I left Shrewsbury and I went to the National Express Bus Station there. I said, “Where’s your next bus going?” and I got a very strange look. It was going to Manchester.
So I said, “Hmm, yeah, why not” and the ticket cost me 20 pounds and 20 pence and I ended up having to borrow 20 pence off somebody because I had no change.
I didn’t know Manchester, never been there. All I knew about Manchester was the I.R.A. bombing in the 80s. That’s all I knew about it, and obviously the football. So we’re coming in and as we sort of hit the city, I was watching the trail of the Big Issue sellers.
So then we got off at the coach station and I went back to the nearest one and asked the guy where I should go. He says, “Well, round that corner there, there’s a day centre, go in there and I’ll meet you in there when it’s about to shut and I’ll take you to the YMCA hostel.” That doesn’t exist anymore.

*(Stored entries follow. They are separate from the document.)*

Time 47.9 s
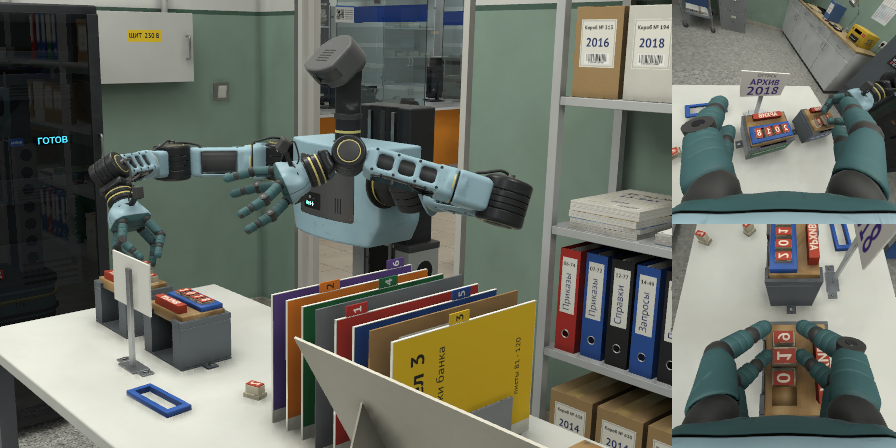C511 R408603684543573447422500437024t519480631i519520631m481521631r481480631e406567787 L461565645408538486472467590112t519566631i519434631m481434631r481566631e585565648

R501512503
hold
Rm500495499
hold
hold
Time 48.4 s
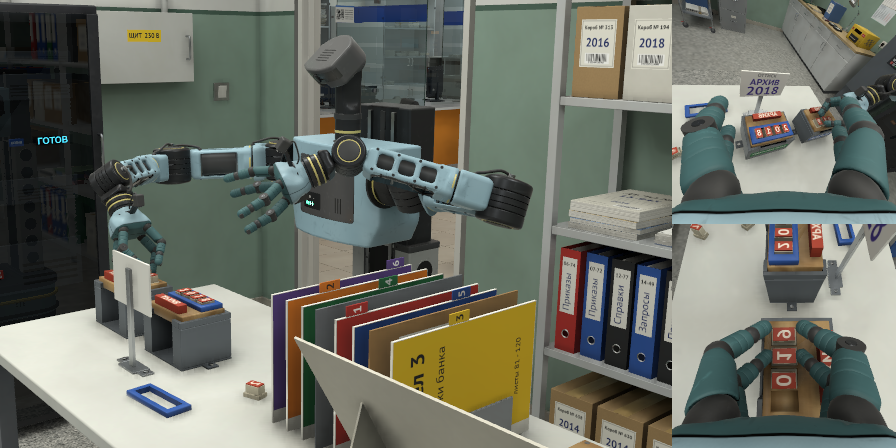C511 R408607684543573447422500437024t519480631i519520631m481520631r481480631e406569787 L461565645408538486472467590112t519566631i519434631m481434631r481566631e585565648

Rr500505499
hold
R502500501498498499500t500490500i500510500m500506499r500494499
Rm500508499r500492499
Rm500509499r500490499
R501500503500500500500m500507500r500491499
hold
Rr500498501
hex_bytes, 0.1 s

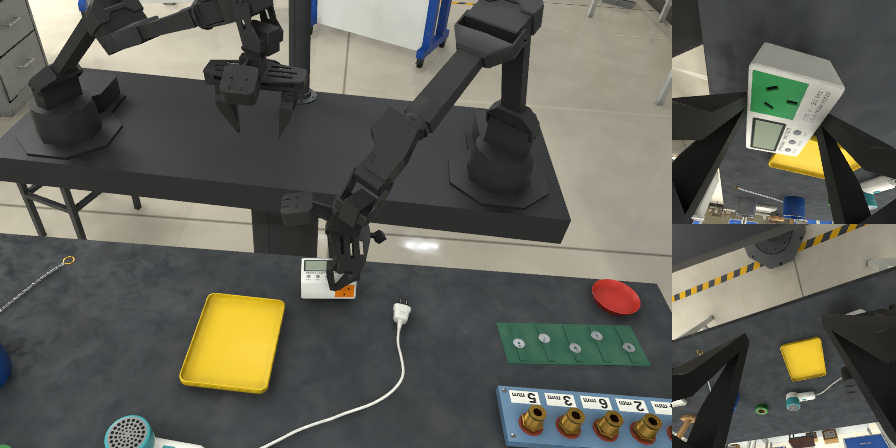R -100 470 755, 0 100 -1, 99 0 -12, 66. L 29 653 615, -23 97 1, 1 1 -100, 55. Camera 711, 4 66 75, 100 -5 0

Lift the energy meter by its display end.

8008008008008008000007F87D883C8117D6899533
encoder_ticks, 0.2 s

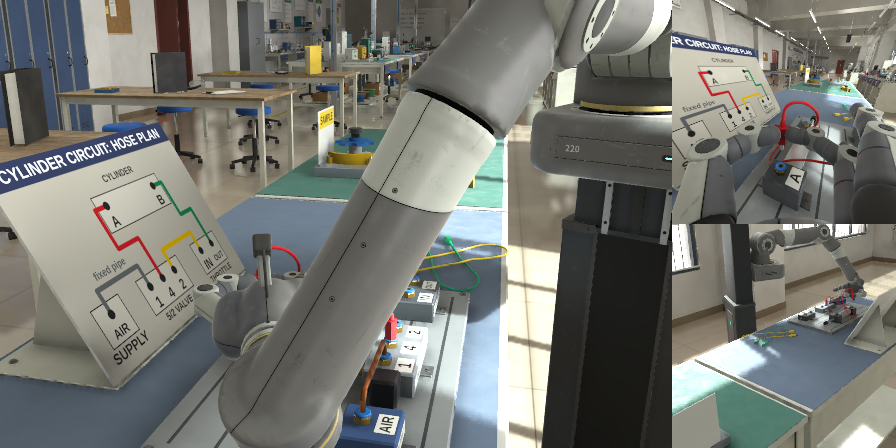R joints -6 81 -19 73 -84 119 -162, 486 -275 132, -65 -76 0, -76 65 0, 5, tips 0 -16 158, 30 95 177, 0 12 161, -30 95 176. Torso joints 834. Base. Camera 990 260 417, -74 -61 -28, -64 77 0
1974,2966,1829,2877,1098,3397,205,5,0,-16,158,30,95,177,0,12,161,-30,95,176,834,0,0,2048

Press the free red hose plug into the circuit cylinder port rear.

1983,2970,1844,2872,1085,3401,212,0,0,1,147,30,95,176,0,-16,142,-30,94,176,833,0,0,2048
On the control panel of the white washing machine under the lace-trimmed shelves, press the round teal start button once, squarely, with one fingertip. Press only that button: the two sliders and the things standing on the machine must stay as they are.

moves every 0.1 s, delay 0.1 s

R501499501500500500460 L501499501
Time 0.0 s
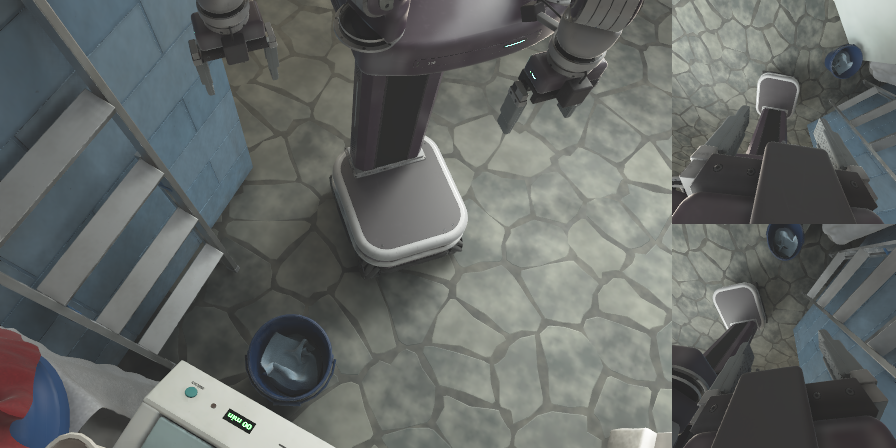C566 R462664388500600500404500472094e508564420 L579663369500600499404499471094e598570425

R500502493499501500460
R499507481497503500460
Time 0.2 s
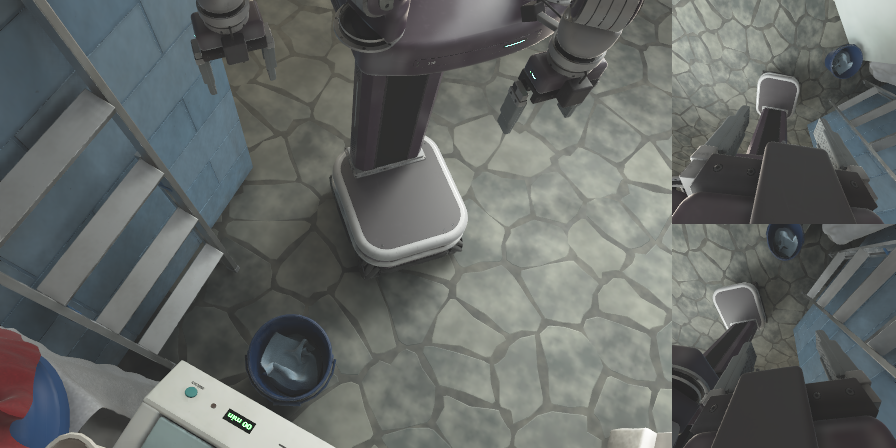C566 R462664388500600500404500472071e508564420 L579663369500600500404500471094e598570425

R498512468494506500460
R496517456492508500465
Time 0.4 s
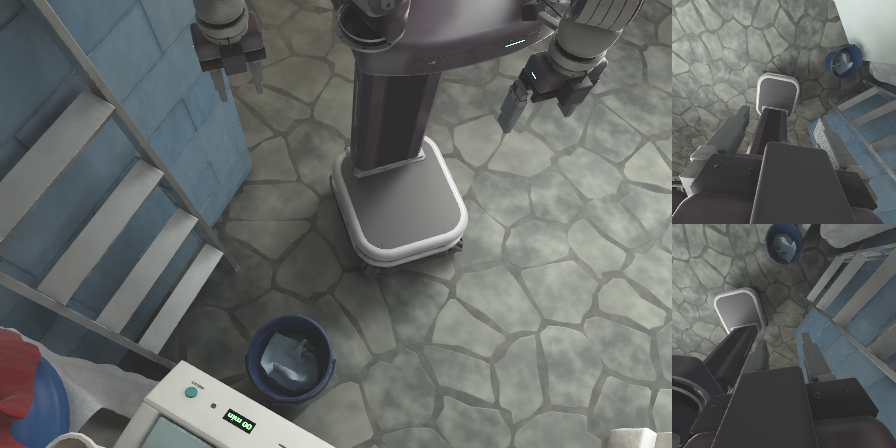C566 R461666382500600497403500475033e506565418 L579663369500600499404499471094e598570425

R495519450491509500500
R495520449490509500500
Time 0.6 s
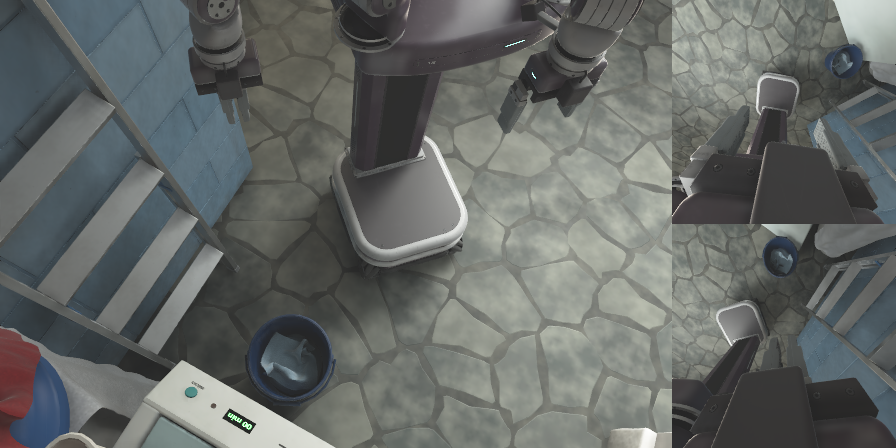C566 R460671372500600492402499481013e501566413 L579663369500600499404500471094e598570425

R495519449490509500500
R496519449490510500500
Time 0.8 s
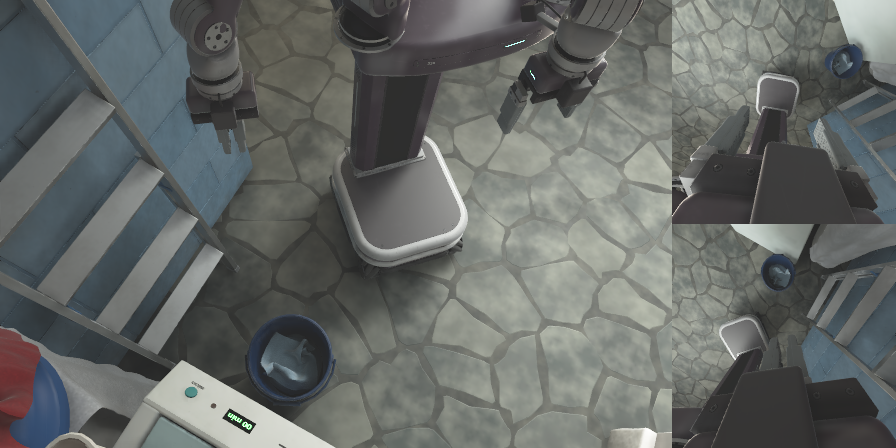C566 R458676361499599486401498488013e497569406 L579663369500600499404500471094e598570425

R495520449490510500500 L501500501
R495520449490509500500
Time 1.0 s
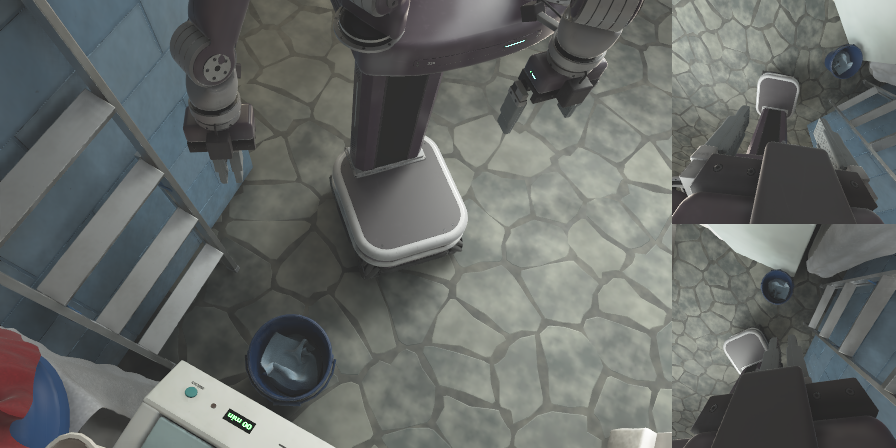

So then this guy met me and he took me around to the YMCA. Because it was men only, they wouldn’t let me sleep there, but they took me to a women’s hostel not far away. The next night, I went to this night shelter. It was a big sports hall with 30 beds. That’s all it was. There was no privacy, no separation between the men and the women, except for the fact that the women are all in one corner and the men are in the rest of it.
Then Barnabas got me into a hostel and, again, that doesn’t exist anymore. You know, all these places that people can go, they just don’t exist anymore. It’s not as if the amount of homeless people have halved or anything. If anything, it’s got worse.
I spent 18 hilariously wonderful months in that hostel so that I could get that local connection. The all-important local connection.
Then I got a flat from there in central Salford and, again, that flat doesn’t exist anymore. They found asbestos in the walls of the block. They’ve knocked them all down.
They are now rebuilding on that spot, but from what I’ve heard, they’re not going to be for the likes of me or my friends, we will not be able to afford them.